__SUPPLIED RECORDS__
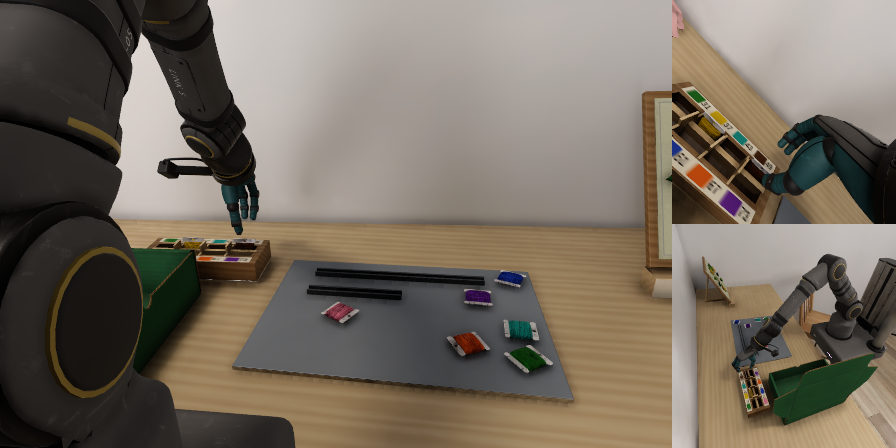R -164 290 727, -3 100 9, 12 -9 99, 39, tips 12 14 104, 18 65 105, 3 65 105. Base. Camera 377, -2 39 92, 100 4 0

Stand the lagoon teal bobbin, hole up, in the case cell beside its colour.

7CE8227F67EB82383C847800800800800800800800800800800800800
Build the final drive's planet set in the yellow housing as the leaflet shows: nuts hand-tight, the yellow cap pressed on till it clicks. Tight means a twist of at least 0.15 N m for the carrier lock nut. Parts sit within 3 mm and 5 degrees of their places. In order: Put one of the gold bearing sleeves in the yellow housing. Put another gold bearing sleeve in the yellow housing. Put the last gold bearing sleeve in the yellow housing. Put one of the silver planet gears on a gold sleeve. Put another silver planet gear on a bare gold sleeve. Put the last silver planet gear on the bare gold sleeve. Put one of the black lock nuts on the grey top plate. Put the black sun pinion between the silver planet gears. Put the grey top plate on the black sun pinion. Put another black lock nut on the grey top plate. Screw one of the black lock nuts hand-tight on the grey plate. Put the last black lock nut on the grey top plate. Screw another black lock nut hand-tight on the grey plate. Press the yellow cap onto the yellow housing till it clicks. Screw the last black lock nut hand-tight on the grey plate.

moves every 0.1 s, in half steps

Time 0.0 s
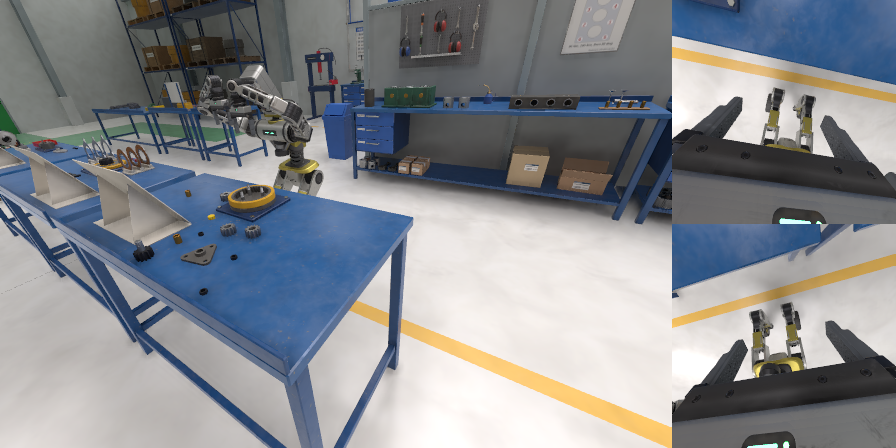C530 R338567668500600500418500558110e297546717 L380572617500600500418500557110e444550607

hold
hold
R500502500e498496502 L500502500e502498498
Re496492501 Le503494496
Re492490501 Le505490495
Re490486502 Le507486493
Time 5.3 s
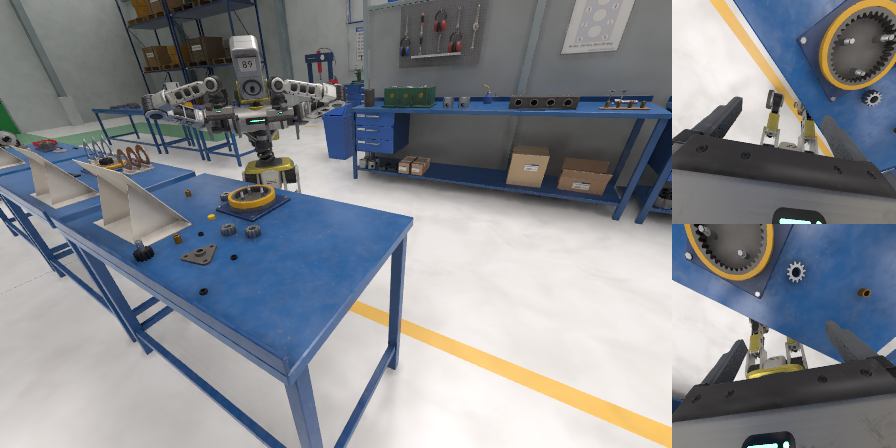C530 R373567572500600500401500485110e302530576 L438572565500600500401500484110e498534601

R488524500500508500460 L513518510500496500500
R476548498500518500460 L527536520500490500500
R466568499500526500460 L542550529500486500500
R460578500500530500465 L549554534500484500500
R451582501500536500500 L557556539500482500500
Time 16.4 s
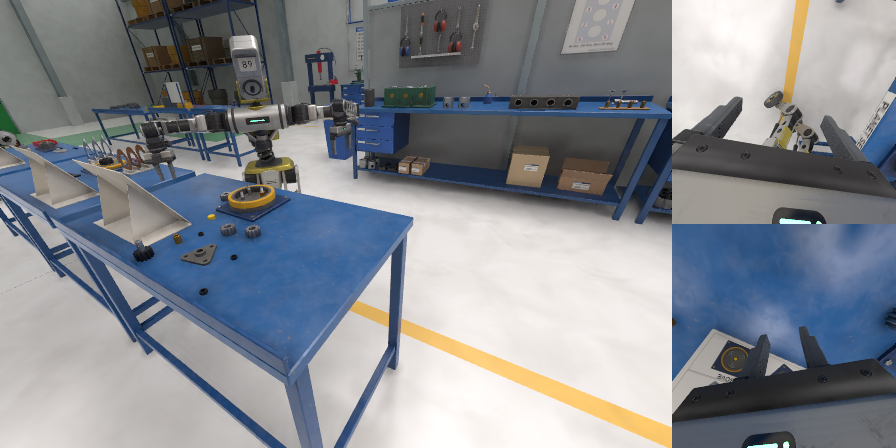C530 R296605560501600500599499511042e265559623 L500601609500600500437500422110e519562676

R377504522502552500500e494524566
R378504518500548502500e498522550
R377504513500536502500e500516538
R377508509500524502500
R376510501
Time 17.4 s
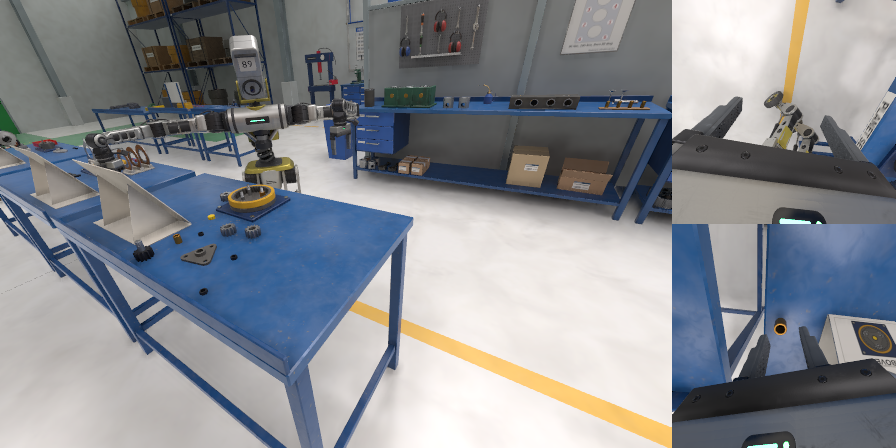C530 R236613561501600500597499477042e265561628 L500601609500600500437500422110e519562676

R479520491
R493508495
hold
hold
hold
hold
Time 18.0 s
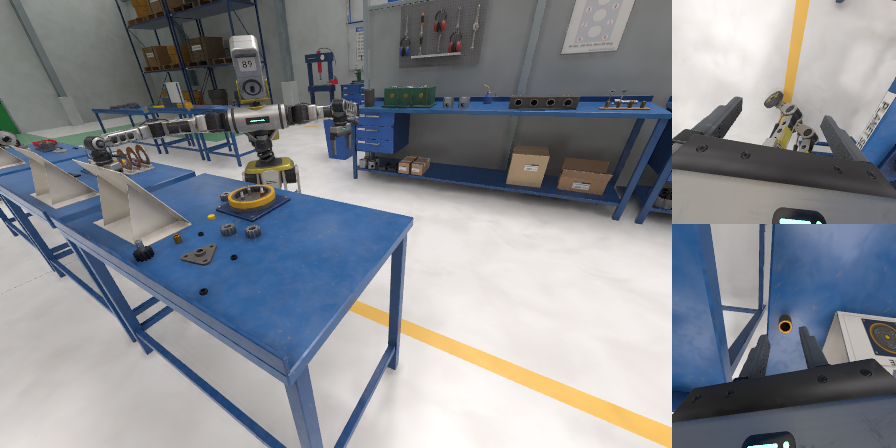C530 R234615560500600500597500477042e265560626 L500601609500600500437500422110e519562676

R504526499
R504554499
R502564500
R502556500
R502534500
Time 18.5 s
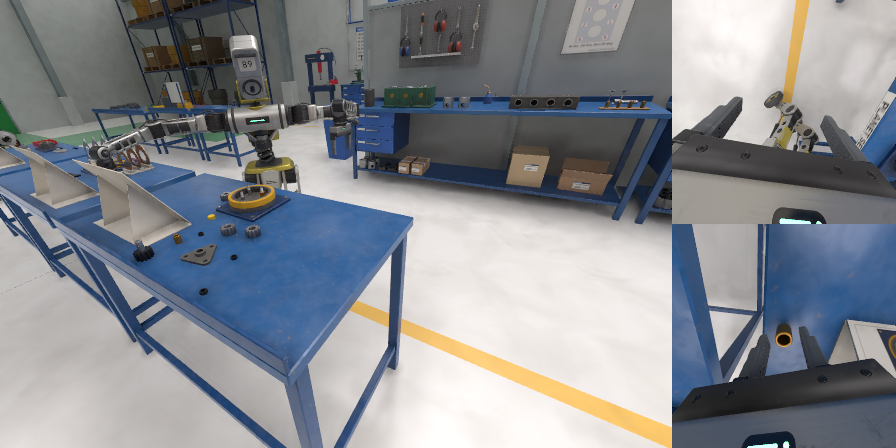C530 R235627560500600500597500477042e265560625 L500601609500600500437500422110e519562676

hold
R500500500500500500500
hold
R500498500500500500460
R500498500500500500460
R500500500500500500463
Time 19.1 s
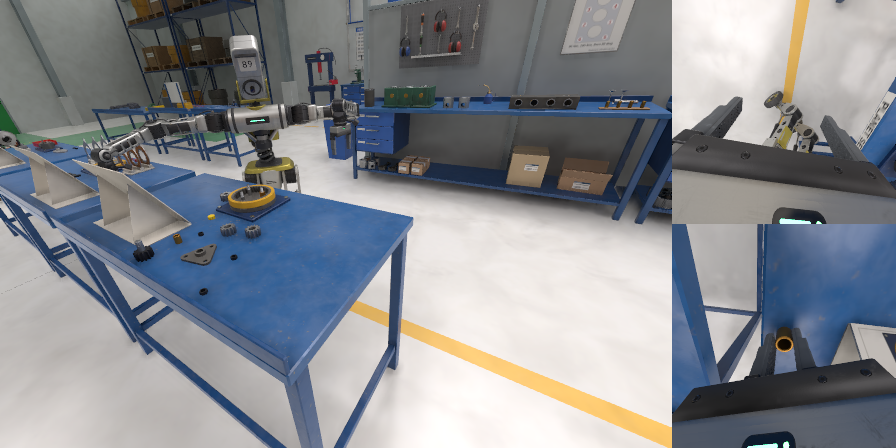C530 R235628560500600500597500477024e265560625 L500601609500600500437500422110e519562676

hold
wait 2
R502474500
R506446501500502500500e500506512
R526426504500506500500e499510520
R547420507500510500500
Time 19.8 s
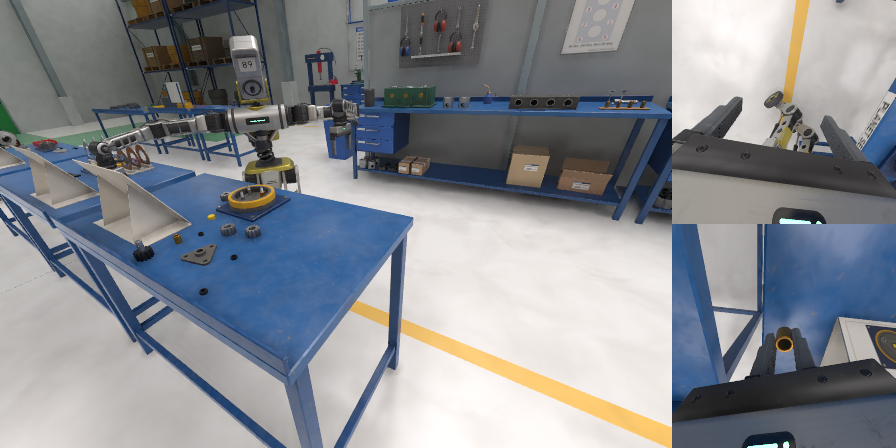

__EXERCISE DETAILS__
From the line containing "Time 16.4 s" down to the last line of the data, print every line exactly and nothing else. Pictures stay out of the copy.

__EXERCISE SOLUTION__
Time 16.4 s
C530 R296605560501600500599499511042e265559623 L500601609500600500437500422110e519562676

R377504522502552500500e494524566
R378504518500548502500e498522550
R377504513500536502500e500516538
R377508509500524502500
R376510501
Time 17.4 s
C530 R236613561501600500597499477042e265561628 L500601609500600500437500422110e519562676

R479520491
R493508495
hold
hold
hold
hold
Time 18.0 s
C530 R234615560500600500597500477042e265560626 L500601609500600500437500422110e519562676

R504526499
R504554499
R502564500
R502556500
R502534500
Time 18.5 s
C530 R235627560500600500597500477042e265560625 L500601609500600500437500422110e519562676

hold
R500500500500500500500
hold
R500498500500500500460
R500498500500500500460
R500500500500500500463
Time 19.1 s
C530 R235628560500600500597500477024e265560625 L500601609500600500437500422110e519562676

hold
wait 2
R502474500
R506446501500502500500e500506512
R526426504500506500500e499510520
R547420507500510500500
Time 19.8 s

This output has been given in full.